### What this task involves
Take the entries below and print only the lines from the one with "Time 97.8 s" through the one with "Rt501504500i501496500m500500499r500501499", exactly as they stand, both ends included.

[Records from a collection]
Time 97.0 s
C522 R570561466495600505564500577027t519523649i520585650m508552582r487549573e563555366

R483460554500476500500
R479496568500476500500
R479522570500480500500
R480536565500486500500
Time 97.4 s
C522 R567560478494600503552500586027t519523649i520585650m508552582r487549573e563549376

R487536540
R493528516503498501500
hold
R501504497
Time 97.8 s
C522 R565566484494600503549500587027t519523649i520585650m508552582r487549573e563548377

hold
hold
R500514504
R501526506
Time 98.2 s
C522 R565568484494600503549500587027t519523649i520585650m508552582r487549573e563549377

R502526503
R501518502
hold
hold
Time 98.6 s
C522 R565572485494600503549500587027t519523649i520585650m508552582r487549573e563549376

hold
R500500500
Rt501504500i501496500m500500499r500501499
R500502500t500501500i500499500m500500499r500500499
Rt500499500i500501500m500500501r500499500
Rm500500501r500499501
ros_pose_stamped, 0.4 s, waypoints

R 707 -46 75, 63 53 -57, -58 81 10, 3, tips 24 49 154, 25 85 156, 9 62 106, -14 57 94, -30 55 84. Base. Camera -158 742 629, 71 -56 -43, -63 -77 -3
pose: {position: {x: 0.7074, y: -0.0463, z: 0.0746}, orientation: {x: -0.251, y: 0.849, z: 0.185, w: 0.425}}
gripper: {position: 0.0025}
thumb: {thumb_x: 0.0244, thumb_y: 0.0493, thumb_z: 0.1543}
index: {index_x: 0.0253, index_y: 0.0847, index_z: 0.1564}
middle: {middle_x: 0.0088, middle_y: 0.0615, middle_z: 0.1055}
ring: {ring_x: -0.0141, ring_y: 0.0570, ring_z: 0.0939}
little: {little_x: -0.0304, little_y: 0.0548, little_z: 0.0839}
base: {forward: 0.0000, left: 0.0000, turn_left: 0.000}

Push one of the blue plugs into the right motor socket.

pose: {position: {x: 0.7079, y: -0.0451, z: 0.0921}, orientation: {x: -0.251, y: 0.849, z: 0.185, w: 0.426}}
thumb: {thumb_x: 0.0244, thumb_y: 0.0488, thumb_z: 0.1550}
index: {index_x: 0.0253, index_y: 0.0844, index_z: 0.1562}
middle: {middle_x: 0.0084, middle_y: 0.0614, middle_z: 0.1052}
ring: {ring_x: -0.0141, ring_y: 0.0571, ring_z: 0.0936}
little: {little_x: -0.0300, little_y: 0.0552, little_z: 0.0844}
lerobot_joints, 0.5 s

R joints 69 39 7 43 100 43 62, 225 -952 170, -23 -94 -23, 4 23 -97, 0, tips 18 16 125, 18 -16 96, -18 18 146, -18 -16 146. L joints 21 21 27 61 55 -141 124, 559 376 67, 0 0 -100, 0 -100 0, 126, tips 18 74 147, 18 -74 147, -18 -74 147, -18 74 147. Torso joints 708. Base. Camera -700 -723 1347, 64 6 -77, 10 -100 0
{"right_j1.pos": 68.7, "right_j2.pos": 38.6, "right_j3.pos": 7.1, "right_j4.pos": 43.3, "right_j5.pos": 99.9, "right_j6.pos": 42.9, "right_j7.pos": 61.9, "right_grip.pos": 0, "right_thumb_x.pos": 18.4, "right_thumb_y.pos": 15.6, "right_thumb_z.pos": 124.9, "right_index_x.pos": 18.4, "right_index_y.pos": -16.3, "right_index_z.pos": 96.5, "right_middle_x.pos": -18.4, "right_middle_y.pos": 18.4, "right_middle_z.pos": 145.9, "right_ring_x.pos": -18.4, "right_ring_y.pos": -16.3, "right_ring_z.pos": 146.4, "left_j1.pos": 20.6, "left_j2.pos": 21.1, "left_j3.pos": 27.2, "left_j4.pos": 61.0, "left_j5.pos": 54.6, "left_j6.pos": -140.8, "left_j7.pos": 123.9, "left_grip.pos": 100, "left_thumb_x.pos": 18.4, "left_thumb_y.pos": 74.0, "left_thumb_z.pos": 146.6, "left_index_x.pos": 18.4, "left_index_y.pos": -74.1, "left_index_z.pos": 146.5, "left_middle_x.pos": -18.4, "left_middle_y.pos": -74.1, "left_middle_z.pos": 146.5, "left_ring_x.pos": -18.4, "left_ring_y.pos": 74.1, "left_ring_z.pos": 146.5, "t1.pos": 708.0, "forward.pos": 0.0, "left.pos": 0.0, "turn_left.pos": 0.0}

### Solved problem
Time 97.8 s
C522 R565566484494600503549500587027t519523649i520585650m508552582r487549573e563548377

hold
hold
R500514504
R501526506
Time 98.2 s
C522 R565568484494600503549500587027t519523649i520585650m508552582r487549573e563549377

R502526503
R501518502
hold
hold
Time 98.6 s
C522 R565572485494600503549500587027t519523649i520585650m508552582r487549573e563549376

hold
R500500500
Rt501504500i501496500m500500499r500501499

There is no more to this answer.